Minimum Sum of Four Digit Number After Splitting Digits - Video Solutions

Problem Overview: You are given a four-digit integer num. Split its digits into two new integers such that every digit is used exactly once and the sum of the two numbers is minimized. The order of digits inside each number matters, so placing smaller digits in higher place values reduces the total sum.

Approach 1: Brute Force Combination (O(1) time, O(1) space)

Extract the four digits and generate every possible way to distribute them into two two-digit numbers. For each arrangement, build numbers like 10*a + b and 10*c + d, then compute the total sum. Track the minimum across all permutations. Because there are only four digits, the total permutations are constant (4! possibilities). This approach is straightforward and demonstrates the full search space, but it does unnecessary work compared to the greedy observation.

Approach 2: Sorting and Minimal Pairing (O(d log d) time, O(1) space)

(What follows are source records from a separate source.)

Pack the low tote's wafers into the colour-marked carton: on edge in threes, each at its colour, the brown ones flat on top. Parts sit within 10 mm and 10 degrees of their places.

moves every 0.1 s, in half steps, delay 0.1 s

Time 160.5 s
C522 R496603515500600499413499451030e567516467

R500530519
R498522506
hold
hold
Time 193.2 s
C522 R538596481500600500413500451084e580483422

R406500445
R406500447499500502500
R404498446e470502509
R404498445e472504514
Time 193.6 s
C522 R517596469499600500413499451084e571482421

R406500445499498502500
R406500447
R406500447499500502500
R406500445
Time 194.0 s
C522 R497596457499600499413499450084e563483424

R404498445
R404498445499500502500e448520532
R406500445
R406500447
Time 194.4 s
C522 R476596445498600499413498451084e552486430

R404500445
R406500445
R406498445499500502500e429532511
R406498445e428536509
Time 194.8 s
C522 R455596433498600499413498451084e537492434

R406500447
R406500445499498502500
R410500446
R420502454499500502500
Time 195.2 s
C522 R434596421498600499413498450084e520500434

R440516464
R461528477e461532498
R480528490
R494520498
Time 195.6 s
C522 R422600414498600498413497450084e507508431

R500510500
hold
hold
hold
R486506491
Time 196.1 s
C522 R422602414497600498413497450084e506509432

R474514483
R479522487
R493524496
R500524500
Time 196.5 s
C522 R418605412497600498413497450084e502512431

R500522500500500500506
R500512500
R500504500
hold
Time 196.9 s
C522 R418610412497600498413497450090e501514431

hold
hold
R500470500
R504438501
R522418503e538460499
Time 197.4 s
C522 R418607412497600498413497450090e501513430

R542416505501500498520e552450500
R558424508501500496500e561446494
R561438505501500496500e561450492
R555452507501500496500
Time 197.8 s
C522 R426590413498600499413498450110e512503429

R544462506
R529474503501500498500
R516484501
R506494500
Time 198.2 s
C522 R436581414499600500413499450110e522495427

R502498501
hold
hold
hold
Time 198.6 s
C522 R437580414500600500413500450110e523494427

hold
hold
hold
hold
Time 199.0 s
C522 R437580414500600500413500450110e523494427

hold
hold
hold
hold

Extract the digits and sort them in ascending order using a sorting algorithm. The key greedy insight: to minimize the final sum, distribute the smallest digits across the highest place values of the two numbers. After sorting d0 ≤ d1 ≤ d2 ≤ d3, construct the numbers as (10*d0 + d2) and (10*d1 + d3). This balances the digits between the tens positions instead of stacking the smallest digits in the same number. The method follows a classic greedy strategy where locally optimal placement (smallest digits in highest weight positions) leads to the globally minimal sum.

Digit extraction itself is simple arithmetic using modulo and division, a common pattern in math-based problems. After sorting, constructing the two numbers and returning their sum is constant work.

Recommended for interviews: Sorting and minimal pairing. Interviewers expect you to notice that smaller digits should occupy the tens positions of both numbers. Brute force proves correctness but the greedy approach demonstrates stronger algorithmic intuition and cleaner implementation.